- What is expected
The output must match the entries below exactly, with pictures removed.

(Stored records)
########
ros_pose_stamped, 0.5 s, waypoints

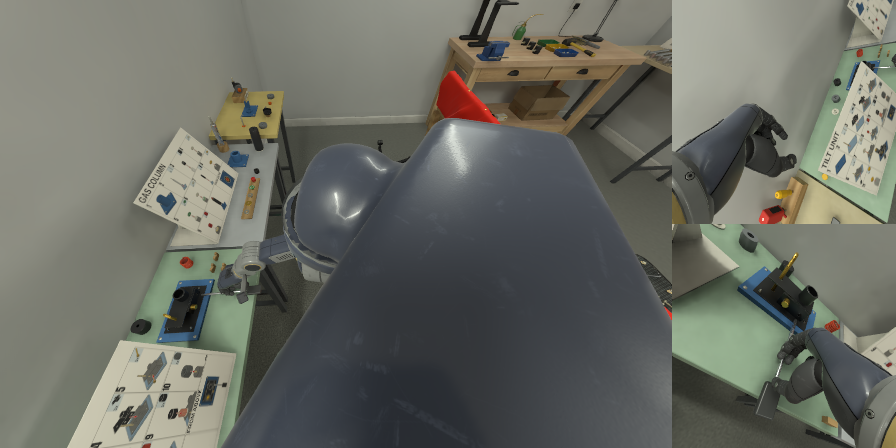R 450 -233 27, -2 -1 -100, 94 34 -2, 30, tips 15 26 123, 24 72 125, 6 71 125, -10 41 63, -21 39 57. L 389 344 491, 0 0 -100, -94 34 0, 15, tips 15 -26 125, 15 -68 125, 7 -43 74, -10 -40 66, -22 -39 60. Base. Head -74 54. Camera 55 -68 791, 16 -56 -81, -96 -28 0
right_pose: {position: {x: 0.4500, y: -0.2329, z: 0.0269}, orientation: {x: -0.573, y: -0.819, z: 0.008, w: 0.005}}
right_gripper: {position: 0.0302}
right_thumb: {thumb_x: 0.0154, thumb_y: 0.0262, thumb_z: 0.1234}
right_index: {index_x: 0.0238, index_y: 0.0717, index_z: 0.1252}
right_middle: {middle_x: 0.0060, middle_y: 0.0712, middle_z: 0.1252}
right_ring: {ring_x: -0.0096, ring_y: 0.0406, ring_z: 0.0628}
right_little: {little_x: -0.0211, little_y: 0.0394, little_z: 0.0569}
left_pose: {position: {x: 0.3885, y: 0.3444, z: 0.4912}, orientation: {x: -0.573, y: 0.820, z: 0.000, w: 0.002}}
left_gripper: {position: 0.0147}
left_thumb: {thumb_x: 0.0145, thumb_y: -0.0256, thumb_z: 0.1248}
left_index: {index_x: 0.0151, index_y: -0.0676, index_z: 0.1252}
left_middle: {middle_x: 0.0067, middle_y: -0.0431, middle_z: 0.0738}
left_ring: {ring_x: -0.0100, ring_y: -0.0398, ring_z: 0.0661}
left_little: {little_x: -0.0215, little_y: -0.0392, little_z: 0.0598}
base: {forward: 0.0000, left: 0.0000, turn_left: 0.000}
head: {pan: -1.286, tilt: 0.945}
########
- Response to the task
ros_pose_stamped, 0.5 s, waypoints

R 450 -233 27, -2 -1 -100, 94 34 -2, 30, tips 15 26 123, 24 72 125, 6 71 125, -10 41 63, -21 39 57. L 389 344 491, 0 0 -100, -94 34 0, 15, tips 15 -26 125, 15 -68 125, 7 -43 74, -10 -40 66, -22 -39 60. Base. Head -74 54. Camera 55 -68 791, 16 -56 -81, -96 -28 0
right_pose: {position: {x: 0.4500, y: -0.2329, z: 0.0269}, orientation: {x: -0.573, y: -0.819, z: 0.008, w: 0.005}}
right_gripper: {position: 0.0302}
right_thumb: {thumb_x: 0.0154, thumb_y: 0.0262, thumb_z: 0.1234}
right_index: {index_x: 0.0238, index_y: 0.0717, index_z: 0.1252}
right_middle: {middle_x: 0.0060, middle_y: 0.0712, middle_z: 0.1252}
right_ring: {ring_x: -0.0096, ring_y: 0.0406, ring_z: 0.0628}
right_little: {little_x: -0.0211, little_y: 0.0394, little_z: 0.0569}
left_pose: {position: {x: 0.3885, y: 0.3444, z: 0.4912}, orientation: {x: -0.573, y: 0.820, z: 0.000, w: 0.002}}
left_gripper: {position: 0.0147}
left_thumb: {thumb_x: 0.0145, thumb_y: -0.0256, thumb_z: 0.1248}
left_index: {index_x: 0.0151, index_y: -0.0676, index_z: 0.1252}
left_middle: {middle_x: 0.0067, middle_y: -0.0431, middle_z: 0.0738}
left_ring: {ring_x: -0.0100, ring_y: -0.0398, ring_z: 0.0661}
left_little: {little_x: -0.0215, little_y: -0.0392, little_z: 0.0598}
base: {forward: 0.0000, left: 0.0000, turn_left: 0.000}
head: {pan: -1.286, tilt: 0.945}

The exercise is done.